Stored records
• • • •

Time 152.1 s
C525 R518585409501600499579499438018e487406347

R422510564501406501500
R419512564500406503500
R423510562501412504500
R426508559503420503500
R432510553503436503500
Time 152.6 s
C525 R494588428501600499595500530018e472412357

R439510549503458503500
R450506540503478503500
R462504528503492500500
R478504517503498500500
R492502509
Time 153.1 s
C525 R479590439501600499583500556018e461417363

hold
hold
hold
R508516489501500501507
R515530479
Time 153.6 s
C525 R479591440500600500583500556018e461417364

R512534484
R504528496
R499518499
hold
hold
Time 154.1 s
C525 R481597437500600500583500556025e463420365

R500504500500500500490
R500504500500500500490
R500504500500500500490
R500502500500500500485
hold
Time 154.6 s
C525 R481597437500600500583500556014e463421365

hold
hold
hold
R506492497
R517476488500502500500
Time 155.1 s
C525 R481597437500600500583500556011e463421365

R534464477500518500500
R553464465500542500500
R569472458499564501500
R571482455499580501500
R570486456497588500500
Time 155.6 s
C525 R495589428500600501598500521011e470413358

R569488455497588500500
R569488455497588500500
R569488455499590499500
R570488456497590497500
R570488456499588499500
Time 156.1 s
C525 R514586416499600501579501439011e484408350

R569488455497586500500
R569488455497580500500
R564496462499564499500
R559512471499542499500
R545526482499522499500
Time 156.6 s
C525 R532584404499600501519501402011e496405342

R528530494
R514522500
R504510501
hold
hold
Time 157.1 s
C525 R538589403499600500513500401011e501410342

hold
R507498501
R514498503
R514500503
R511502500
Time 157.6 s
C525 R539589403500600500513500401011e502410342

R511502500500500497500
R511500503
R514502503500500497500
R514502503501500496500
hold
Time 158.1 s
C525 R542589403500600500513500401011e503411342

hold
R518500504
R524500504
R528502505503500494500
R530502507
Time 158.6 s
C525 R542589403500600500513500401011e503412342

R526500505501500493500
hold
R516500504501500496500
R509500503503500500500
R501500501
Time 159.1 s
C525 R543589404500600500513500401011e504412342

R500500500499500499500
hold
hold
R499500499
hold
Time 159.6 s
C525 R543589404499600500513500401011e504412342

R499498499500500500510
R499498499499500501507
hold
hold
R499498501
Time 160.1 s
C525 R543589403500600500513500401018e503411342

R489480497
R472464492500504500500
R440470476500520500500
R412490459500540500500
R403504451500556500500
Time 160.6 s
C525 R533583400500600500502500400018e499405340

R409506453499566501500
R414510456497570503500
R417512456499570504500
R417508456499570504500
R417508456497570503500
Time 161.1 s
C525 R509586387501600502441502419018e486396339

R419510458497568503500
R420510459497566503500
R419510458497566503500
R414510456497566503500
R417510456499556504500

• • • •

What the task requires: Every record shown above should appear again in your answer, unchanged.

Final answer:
Time 152.1 s
C525 R518585409501600499579499438018e487406347

R422510564501406501500
R419512564500406503500
R423510562501412504500
R426508559503420503500
R432510553503436503500
Time 152.6 s
C525 R494588428501600499595500530018e472412357

R439510549503458503500
R450506540503478503500
R462504528503492500500
R478504517503498500500
R492502509
Time 153.1 s
C525 R479590439501600499583500556018e461417363

hold
hold
hold
R508516489501500501507
R515530479
Time 153.6 s
C525 R479591440500600500583500556018e461417364

R512534484
R504528496
R499518499
hold
hold
Time 154.1 s
C525 R481597437500600500583500556025e463420365

R500504500500500500490
R500504500500500500490
R500504500500500500490
R500502500500500500485
hold
Time 154.6 s
C525 R481597437500600500583500556014e463421365

hold
hold
hold
R506492497
R517476488500502500500
Time 155.1 s
C525 R481597437500600500583500556011e463421365

R534464477500518500500
R553464465500542500500
R569472458499564501500
R571482455499580501500
R570486456497588500500
Time 155.6 s
C525 R495589428500600501598500521011e470413358

R569488455497588500500
R569488455497588500500
R569488455499590499500
R570488456497590497500
R570488456499588499500
Time 156.1 s
C525 R514586416499600501579501439011e484408350

R569488455497586500500
R569488455497580500500
R564496462499564499500
R559512471499542499500
R545526482499522499500
Time 156.6 s
C525 R532584404499600501519501402011e496405342

R528530494
R514522500
R504510501
hold
hold
Time 157.1 s
C525 R538589403499600500513500401011e501410342

hold
R507498501
R514498503
R514500503
R511502500
Time 157.6 s
C525 R539589403500600500513500401011e502410342

R511502500500500497500
R511500503
R514502503500500497500
R514502503501500496500
hold
Time 158.1 s
C525 R542589403500600500513500401011e503411342

hold
R518500504
R524500504
R528502505503500494500
R530502507
Time 158.6 s
C525 R542589403500600500513500401011e503412342

R526500505501500493500
hold
R516500504501500496500
R509500503503500500500
R501500501
Time 159.1 s
C525 R543589404500600500513500401011e504412342

R500500500499500499500
hold
hold
R499500499
hold
Time 159.6 s
C525 R543589404499600500513500401011e504412342

R499498499500500500510
R499498499499500501507
hold
hold
R499498501
Time 160.1 s
C525 R543589403500600500513500401018e503411342

R489480497
R472464492500504500500
R440470476500520500500
R412490459500540500500
R403504451500556500500
Time 160.6 s
C525 R533583400500600500502500400018e499405340

R409506453499566501500
R414510456497570503500
R417512456499570504500
R417508456499570504500
R417508456497570503500
Time 161.1 s
C525 R509586387501600502441502419018e486396339

R419510458497568503500
R420510459497566503500
R419510458497566503500
R414510456497566503500
R417510456499556504500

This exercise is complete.